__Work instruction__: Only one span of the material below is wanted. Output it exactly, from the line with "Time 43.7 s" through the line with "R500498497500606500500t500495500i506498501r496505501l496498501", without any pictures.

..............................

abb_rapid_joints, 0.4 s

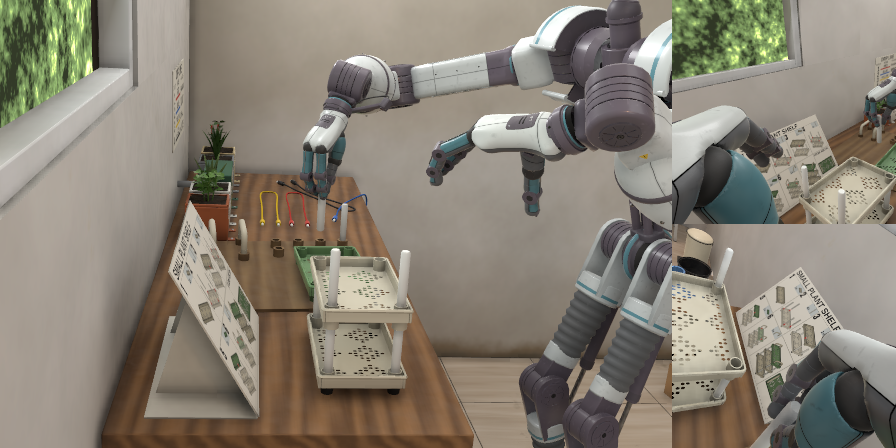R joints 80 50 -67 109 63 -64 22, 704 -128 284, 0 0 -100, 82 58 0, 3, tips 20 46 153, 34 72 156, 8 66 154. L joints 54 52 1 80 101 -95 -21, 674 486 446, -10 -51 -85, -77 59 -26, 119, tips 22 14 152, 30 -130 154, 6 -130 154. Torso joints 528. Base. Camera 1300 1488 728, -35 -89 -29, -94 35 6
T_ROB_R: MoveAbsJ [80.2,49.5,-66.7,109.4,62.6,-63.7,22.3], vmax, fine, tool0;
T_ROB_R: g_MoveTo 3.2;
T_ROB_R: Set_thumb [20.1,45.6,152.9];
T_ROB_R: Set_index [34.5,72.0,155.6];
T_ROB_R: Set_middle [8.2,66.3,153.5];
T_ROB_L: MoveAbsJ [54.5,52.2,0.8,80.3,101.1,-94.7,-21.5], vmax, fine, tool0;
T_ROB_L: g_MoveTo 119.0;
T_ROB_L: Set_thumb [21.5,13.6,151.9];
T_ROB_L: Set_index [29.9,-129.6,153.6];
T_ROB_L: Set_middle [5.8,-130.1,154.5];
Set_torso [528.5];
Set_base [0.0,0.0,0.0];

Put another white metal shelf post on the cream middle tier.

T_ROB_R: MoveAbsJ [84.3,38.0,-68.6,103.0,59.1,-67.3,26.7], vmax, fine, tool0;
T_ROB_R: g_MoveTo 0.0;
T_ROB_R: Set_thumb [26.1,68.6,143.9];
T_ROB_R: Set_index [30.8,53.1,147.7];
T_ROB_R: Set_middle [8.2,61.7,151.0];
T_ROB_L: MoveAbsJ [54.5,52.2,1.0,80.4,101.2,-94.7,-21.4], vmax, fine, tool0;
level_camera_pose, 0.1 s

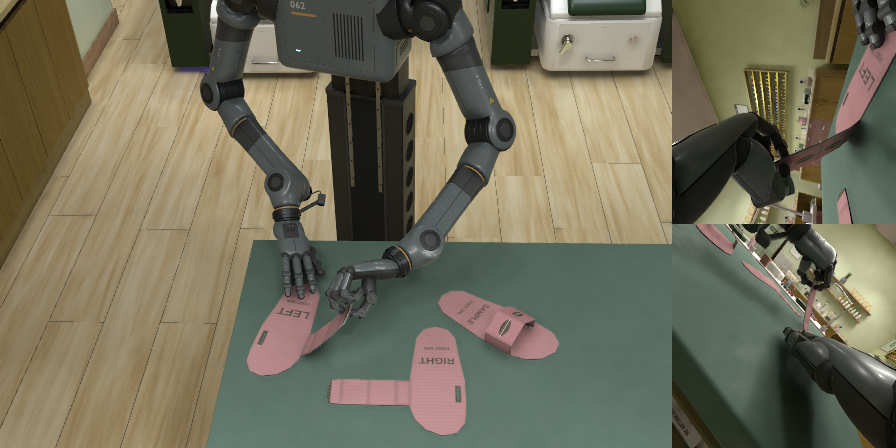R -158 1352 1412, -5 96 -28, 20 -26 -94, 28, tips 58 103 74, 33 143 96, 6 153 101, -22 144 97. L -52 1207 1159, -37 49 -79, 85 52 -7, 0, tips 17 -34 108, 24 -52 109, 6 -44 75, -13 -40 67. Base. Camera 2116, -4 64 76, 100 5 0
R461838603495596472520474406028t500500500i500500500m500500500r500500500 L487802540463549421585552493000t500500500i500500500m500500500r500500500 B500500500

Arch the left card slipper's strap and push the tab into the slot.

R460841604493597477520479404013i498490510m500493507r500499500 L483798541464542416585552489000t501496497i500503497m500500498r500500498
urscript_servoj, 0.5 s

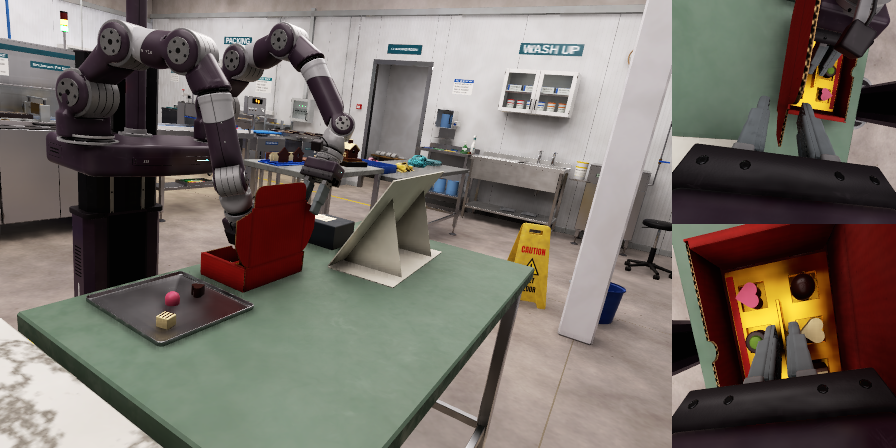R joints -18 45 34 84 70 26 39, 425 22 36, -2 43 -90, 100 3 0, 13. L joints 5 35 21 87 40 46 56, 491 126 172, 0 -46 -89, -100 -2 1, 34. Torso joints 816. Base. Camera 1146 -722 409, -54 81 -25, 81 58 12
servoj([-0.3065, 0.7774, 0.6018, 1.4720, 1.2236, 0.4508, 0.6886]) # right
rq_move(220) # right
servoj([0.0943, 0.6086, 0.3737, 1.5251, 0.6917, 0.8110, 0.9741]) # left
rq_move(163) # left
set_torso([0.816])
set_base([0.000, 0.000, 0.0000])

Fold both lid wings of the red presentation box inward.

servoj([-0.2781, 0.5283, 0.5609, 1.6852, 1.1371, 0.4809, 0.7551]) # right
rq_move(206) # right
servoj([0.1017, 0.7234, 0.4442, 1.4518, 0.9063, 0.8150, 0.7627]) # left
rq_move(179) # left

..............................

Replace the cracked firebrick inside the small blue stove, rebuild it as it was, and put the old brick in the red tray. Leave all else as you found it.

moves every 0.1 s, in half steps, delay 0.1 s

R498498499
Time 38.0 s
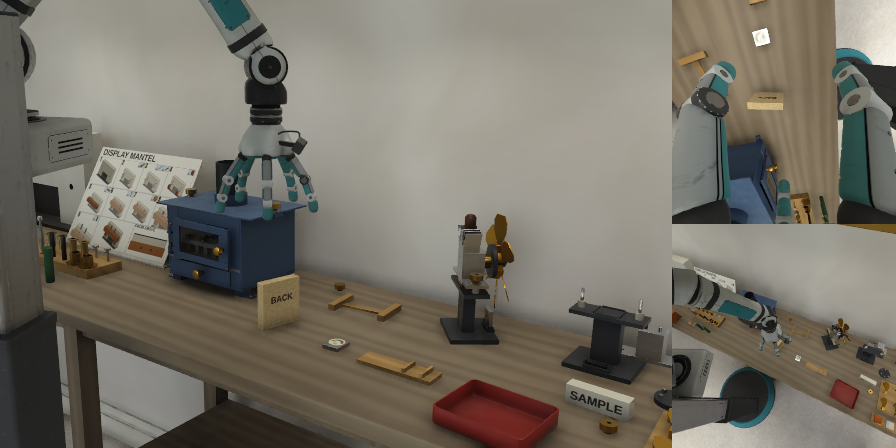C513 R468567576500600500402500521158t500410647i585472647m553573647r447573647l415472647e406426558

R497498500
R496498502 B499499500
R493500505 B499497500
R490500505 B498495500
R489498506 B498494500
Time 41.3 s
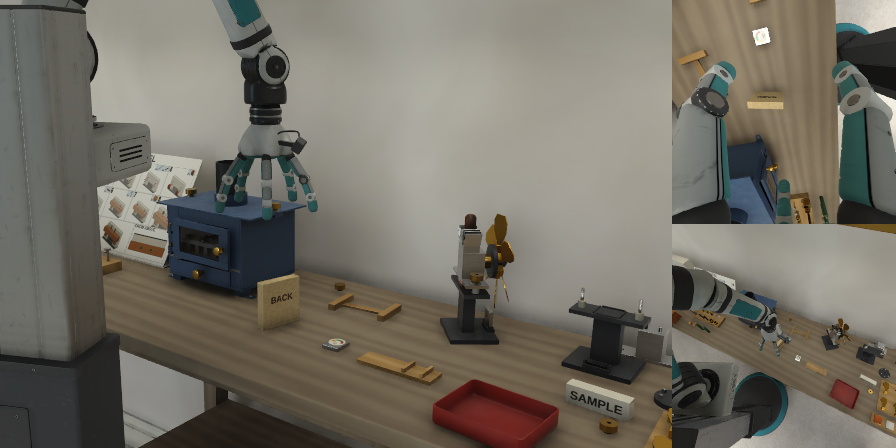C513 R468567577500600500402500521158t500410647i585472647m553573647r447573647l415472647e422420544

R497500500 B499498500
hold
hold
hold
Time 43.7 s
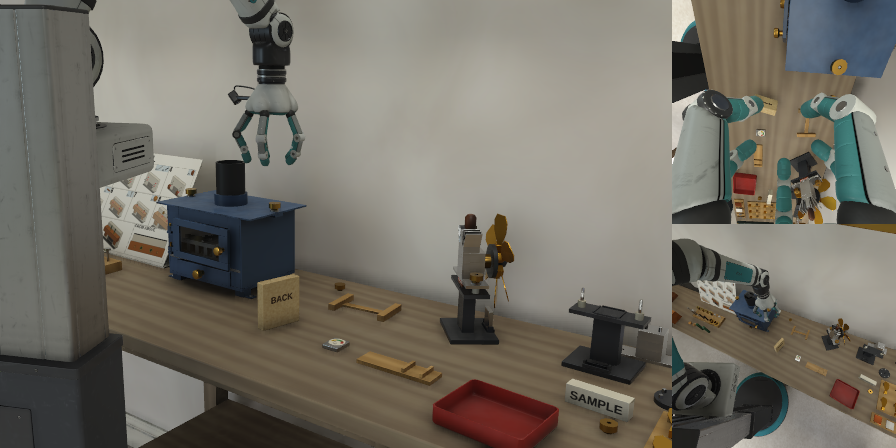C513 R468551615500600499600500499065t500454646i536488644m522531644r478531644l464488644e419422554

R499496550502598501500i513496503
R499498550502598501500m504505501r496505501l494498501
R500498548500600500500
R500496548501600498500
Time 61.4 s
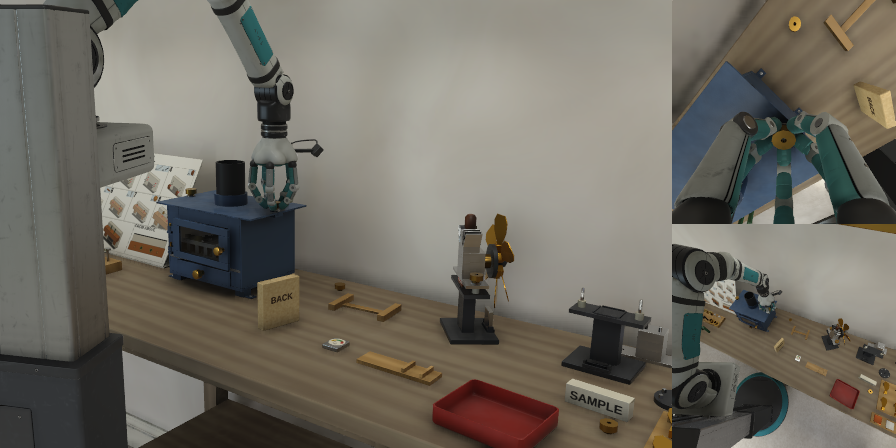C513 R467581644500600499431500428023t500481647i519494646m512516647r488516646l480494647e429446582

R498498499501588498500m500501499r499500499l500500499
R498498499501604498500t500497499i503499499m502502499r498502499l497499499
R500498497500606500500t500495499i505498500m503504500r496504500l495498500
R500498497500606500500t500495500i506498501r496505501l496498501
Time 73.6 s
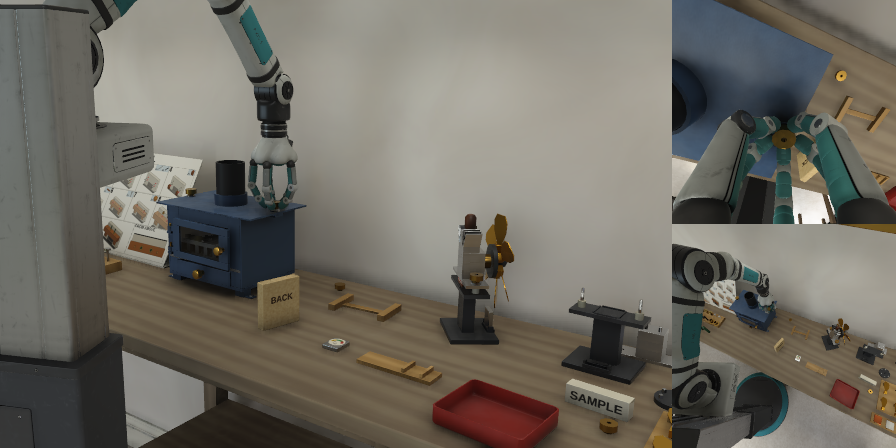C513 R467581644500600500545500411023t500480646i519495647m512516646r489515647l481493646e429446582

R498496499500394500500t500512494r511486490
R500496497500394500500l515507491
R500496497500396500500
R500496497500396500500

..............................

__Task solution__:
Time 43.7 s
C513 R468551615500600499600500499065t500454646i536488644m522531644r478531644l464488644e419422554

R499496550502598501500i513496503
R499498550502598501500m504505501r496505501l494498501
R500498548500600500500
R500496548501600498500
Time 61.4 s
C513 R467581644500600499431500428023t500481647i519494646m512516647r488516646l480494647e429446582

R498498499501588498500m500501499r499500499l500500499
R498498499501604498500t500497499i503499499m502502499r498502499l497499499
R500498497500606500500t500495499i505498500m503504500r496504500l495498500
R500498497500606500500t500495500i506498501r496505501l496498501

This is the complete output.